One could also argue that Trump hasn’t so much undermined U.S. alliances as acted to bring into the open the allies’ dependence on the U.S. and remind them they shouldn’t take U.S. support for granted. This could end up reshaping the relationships as more transparently pragmatic and transactional ones than they are today. Trump’s bet is that the allies, especially Europeans, will opt to rally around the U.S. anyway because they have no other viable options. Trump is taking a risk to assert an unabashed U.S. hegemony, based more on U.S. might and pressure than on persuasion and consensus. 

As Henry Kissinger wrote in his 2014 book, “World Order,”

The essence of such upheavals is that while they are usually underpinned by force, their overriding thrust is psychological. Those under assault are challenged to defend not only their territory but the basic assumptions of their way of life, their moral right to exist and to act in a manner that, until the challenge, had been treated as beyond question. The natural inclination, particularly of leaders from pluralistic societies, is to engage with the representatives of the revolution, expecting that what they really want is to negotiate in good faith on the premises of the existing order and arrive at a reasonable solution. 

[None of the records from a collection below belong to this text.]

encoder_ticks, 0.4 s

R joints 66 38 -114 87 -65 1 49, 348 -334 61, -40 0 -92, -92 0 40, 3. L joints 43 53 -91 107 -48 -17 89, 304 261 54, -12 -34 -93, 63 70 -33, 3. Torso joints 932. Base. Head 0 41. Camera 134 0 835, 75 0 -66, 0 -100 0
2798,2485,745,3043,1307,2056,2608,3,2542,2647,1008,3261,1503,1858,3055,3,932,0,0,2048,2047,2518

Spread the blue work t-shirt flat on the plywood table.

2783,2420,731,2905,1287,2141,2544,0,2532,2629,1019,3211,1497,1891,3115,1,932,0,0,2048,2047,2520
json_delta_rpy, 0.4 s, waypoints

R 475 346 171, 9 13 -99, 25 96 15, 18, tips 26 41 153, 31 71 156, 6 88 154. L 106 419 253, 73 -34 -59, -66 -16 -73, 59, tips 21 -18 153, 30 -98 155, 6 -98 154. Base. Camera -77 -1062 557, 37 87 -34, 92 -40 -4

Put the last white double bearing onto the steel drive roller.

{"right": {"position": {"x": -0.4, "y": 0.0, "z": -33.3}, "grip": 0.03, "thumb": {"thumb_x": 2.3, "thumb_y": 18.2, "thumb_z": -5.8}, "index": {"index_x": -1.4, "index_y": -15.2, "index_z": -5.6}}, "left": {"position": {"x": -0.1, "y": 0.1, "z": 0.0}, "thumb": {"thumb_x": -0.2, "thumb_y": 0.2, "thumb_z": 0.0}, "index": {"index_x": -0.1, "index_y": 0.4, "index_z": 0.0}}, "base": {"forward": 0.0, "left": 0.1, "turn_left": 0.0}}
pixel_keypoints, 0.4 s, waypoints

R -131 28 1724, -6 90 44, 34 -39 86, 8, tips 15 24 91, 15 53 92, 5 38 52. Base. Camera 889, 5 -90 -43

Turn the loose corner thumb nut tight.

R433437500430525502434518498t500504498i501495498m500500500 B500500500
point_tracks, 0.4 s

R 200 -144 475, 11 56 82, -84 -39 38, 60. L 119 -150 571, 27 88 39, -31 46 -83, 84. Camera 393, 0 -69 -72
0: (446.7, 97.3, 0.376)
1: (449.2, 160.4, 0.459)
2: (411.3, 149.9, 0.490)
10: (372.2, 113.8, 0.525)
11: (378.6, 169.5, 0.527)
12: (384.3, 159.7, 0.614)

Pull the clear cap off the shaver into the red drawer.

That’s what U.S. allies have been trying to do with Trump; so far, they’ve refused to believe that the disruption, usually the province of ambitious outsiders, is coming from the very center of the international order on which they’ve come to depend. They appear to believe they can negotiate better outcomes or wait Trump out, but Trump rejects both these scenarios, telling them, in effect, to submit or fight.

And then there are the personal likes and dislikes of Donald Trump the man. He clearly resents what he must see as German Chancellor Angela Merkel’s intellectual condescension, and he treats long-winded, cocky French President Emmanuel Macron as something of a comic figure. His personal stylistic sympathies appear to lie with leaders who exert absolute power: Saudi Crown Prince Mohammed bin Salman, North Korea’s Kim Jong Un, Putin. He’s fascinated by their ability to make instant decisions; he thinks he can do business with them, rather than with Western leaders always looking over their shoulder to their electorates and coming at him with all sorts of slow, fussy scenarios and complex proposals.

There’s not much for Trump’s partners to like about his approach to triangulation. He’s unpleasant to deal with, not interested in consensus, often impossible to pin down. But, unlike previous U.S. leaders, he provides some clear answers to questions Kissinger asked of the U.S. in his book: What does the U.S. want to prevent or to achieve – alone if necessary or only as part of an alliance? What will the U.S. do or not do when pushed by its allies?

Trump’s answers are simple. The U.S. will seek an economic advantage no matter who’s at the other side of the table, it will stretch the rules as much as it can to get it, and no kind of pressure will divert it from its pursuit of the advantage. These answers, in turn, lead to a question the G-6 leaders and all U.S. allies need to answer: Do they want to be led on these terms or do they have the guts to present an alternative? Leaving this question unanswered is an option, but only if one believes the U.S. will not re-elect Trump or ever elect another Trump.